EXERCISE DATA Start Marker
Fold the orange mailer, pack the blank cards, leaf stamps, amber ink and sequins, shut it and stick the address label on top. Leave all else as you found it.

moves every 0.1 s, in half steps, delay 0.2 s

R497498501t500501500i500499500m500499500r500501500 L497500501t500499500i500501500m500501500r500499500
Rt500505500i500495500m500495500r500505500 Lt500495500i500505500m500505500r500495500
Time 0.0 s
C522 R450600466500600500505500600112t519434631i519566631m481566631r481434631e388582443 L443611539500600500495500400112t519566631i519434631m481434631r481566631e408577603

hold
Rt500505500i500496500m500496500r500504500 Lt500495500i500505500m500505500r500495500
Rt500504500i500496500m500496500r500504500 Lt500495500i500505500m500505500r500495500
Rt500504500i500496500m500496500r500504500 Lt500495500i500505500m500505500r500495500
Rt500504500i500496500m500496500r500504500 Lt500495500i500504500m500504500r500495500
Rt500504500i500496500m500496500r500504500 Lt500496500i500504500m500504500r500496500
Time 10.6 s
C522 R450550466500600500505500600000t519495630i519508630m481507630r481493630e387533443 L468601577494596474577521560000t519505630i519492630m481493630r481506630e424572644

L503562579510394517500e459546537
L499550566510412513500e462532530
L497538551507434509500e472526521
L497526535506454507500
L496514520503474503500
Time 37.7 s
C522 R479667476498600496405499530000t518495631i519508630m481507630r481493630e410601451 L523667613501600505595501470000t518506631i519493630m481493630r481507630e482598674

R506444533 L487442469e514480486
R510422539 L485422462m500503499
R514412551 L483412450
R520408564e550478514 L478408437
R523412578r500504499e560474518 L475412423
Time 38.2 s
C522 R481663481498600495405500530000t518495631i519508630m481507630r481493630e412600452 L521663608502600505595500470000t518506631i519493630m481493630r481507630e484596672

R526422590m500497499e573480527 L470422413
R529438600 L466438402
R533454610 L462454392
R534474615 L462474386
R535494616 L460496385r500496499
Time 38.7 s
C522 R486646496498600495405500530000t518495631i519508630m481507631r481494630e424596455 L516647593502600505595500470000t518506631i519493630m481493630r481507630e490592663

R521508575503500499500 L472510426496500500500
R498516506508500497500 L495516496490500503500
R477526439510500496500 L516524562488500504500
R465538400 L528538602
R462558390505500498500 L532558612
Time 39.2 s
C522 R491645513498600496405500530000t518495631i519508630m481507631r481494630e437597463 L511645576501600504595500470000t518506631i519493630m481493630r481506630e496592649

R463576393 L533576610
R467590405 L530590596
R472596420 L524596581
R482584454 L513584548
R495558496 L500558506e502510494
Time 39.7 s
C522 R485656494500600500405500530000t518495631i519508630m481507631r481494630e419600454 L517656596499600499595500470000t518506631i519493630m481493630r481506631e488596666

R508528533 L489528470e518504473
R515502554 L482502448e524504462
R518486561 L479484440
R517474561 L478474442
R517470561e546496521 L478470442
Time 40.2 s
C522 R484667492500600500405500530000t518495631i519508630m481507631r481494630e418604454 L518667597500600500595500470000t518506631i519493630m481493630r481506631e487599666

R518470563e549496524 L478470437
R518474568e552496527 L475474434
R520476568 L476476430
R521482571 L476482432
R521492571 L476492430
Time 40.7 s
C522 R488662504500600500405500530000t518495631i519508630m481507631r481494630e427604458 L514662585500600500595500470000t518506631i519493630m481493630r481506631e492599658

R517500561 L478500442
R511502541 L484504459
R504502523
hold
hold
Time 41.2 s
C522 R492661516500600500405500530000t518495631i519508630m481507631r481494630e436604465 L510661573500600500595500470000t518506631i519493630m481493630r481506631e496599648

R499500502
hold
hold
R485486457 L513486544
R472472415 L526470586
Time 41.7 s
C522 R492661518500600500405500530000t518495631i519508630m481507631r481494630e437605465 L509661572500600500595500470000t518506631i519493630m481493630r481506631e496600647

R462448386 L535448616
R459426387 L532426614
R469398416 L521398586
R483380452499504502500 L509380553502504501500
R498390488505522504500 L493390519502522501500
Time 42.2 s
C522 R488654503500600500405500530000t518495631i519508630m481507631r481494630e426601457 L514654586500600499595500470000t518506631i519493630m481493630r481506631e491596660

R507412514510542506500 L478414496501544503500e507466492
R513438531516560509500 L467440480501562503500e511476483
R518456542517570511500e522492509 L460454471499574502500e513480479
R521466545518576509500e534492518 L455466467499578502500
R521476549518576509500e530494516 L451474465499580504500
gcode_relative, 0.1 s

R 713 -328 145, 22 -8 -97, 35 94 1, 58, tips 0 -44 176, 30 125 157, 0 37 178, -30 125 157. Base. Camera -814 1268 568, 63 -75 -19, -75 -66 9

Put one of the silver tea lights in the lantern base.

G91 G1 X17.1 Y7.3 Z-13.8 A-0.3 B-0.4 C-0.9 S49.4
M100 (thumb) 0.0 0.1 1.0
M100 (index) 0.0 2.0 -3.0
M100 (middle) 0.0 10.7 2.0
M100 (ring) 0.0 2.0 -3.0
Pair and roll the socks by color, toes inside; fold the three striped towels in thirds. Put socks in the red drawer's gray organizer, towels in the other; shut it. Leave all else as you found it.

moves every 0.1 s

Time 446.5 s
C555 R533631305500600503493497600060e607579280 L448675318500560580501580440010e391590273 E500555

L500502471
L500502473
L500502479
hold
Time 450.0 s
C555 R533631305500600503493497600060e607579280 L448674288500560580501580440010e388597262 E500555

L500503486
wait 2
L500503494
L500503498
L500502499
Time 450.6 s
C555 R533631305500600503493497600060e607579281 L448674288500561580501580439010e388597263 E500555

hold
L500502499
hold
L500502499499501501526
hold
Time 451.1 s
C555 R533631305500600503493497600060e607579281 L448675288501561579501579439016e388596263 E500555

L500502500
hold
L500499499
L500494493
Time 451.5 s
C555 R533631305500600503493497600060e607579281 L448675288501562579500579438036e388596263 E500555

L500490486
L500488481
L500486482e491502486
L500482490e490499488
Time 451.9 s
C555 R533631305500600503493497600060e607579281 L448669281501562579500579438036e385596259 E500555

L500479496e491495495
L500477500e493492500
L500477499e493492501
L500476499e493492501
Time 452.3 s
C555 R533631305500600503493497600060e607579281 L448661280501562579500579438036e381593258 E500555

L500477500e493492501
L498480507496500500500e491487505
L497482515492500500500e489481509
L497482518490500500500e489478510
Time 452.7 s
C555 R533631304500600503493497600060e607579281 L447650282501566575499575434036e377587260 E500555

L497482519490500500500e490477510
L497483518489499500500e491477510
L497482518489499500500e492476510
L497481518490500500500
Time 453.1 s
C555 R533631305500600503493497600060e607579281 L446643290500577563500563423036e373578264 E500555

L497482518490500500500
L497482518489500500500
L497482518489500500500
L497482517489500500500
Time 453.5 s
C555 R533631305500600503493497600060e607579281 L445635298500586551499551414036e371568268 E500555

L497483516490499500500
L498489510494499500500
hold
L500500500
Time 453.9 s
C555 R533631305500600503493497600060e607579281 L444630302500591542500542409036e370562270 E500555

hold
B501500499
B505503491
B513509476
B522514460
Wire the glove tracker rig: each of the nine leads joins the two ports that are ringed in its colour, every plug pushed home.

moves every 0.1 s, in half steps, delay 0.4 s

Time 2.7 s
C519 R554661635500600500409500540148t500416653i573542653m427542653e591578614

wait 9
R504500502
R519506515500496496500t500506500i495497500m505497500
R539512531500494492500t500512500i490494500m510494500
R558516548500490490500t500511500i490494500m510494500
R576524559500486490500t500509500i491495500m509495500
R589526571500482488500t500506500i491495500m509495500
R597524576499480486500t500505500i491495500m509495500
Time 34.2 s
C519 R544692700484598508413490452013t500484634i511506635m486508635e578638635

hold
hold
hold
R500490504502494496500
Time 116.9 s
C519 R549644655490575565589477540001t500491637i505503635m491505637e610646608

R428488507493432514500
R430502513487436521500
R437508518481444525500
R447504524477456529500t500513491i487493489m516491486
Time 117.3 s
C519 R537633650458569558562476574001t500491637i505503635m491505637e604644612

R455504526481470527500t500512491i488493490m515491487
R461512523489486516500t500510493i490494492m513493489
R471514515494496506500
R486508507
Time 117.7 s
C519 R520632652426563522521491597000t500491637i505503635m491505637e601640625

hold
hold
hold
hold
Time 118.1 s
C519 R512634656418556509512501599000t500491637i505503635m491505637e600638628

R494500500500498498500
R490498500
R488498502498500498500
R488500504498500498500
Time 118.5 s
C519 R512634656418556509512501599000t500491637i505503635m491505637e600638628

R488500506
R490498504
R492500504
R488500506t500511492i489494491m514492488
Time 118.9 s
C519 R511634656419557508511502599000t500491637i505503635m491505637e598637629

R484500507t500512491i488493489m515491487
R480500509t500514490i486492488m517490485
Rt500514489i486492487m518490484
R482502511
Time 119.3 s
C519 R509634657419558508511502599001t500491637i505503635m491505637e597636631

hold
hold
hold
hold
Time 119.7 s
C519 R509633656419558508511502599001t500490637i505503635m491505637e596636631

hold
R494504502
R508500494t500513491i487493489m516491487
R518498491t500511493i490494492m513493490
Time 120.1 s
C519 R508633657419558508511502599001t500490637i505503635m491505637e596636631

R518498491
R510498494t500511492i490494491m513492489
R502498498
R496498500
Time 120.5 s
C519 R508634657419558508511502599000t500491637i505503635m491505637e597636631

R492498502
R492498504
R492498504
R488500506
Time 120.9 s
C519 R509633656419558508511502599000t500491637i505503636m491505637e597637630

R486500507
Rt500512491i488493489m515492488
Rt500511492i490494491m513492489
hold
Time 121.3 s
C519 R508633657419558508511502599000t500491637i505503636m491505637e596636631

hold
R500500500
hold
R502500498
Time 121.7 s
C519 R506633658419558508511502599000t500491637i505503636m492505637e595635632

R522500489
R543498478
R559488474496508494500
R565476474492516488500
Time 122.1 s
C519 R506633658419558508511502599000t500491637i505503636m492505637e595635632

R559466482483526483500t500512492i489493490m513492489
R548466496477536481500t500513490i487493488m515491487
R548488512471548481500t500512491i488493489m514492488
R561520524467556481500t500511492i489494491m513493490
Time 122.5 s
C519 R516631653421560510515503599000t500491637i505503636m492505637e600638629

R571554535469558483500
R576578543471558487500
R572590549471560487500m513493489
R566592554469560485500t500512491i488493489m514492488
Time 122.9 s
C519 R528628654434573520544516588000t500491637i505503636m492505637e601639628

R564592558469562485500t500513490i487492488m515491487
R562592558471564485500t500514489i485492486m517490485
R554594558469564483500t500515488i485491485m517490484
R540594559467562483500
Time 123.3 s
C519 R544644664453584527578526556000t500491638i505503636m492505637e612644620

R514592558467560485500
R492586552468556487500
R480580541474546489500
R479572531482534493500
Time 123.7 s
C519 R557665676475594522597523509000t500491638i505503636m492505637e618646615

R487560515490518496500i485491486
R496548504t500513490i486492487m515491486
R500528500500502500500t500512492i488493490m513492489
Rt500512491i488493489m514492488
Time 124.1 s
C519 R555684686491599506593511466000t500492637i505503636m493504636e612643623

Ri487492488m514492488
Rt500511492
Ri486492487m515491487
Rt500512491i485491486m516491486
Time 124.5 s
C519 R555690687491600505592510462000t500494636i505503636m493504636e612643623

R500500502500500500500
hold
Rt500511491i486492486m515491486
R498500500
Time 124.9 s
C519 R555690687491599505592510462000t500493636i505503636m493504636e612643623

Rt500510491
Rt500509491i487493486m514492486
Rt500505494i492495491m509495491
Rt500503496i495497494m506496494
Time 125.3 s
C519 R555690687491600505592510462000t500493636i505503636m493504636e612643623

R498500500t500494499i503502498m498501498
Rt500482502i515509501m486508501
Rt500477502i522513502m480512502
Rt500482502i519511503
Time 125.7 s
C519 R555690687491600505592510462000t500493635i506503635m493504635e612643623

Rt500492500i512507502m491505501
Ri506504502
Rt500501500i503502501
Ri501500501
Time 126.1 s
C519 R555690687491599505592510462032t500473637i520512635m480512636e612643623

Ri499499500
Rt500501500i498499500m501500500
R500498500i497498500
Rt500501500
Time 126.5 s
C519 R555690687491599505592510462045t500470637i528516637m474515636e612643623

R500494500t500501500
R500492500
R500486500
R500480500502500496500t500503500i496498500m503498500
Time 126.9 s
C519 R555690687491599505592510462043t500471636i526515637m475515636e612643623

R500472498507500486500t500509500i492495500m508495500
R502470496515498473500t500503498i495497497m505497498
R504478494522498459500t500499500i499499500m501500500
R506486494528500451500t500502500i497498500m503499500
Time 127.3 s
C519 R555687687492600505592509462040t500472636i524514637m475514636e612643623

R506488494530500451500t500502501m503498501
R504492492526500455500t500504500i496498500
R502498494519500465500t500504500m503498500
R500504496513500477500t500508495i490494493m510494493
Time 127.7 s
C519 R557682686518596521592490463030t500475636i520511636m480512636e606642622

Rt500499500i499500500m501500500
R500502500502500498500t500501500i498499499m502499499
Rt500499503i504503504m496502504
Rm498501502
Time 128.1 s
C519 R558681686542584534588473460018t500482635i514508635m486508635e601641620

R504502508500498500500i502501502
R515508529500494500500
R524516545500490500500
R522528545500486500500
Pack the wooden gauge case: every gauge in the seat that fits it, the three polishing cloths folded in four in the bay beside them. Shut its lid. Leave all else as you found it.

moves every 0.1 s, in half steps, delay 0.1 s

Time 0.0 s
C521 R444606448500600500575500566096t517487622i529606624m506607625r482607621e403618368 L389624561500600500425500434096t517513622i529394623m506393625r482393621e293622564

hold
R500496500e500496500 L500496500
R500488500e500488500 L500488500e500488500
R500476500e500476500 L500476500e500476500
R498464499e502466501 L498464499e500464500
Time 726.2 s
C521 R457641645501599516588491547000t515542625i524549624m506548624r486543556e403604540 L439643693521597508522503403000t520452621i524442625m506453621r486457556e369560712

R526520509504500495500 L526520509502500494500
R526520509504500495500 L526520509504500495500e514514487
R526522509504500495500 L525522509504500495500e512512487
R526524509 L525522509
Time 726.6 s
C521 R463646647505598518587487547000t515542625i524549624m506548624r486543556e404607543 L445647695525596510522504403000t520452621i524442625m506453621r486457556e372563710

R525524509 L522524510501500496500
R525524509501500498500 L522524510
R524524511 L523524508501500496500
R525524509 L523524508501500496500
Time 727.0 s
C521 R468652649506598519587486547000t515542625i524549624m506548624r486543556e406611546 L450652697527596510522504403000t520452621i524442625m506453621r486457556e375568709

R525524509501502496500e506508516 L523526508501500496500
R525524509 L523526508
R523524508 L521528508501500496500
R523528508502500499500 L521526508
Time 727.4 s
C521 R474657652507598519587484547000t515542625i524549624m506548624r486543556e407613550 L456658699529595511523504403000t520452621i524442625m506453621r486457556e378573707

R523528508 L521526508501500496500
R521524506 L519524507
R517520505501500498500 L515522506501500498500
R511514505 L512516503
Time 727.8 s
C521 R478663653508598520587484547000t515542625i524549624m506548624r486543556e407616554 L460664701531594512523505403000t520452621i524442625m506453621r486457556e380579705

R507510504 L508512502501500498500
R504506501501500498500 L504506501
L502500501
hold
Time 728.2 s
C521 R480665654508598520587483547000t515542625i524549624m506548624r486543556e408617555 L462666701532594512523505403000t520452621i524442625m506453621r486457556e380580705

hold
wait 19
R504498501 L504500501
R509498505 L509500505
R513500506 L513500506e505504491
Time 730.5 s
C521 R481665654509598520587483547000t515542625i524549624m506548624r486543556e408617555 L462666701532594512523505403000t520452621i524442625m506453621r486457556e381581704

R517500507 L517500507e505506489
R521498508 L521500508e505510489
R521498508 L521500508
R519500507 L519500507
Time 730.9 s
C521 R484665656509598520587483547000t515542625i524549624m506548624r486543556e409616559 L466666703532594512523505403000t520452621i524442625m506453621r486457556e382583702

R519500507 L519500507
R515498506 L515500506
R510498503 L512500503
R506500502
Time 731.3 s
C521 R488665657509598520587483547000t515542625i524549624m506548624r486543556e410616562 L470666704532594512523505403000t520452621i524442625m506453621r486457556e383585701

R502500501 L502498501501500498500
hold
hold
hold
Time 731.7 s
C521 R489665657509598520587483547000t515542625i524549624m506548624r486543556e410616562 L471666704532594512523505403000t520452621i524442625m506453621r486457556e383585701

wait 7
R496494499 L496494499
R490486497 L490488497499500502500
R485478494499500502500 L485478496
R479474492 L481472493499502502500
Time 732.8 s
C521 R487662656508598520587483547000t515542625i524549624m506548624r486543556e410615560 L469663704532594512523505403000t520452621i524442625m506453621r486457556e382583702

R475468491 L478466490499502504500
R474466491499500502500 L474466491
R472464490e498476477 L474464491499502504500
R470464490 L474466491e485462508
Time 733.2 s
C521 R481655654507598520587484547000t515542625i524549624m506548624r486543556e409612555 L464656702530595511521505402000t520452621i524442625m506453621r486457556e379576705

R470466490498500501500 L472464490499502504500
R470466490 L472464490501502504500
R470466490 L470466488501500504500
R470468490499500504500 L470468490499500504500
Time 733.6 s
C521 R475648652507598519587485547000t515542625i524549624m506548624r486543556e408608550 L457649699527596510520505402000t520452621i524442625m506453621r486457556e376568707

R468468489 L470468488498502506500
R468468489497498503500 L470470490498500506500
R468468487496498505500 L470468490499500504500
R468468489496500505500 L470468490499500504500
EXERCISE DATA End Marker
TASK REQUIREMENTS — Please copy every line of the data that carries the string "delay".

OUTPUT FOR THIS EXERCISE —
moves every 0.1 s, in half steps, delay 0.2 s
moves every 0.1 s, in half steps, delay 0.4 s
moves every 0.1 s, in half steps, delay 0.1 s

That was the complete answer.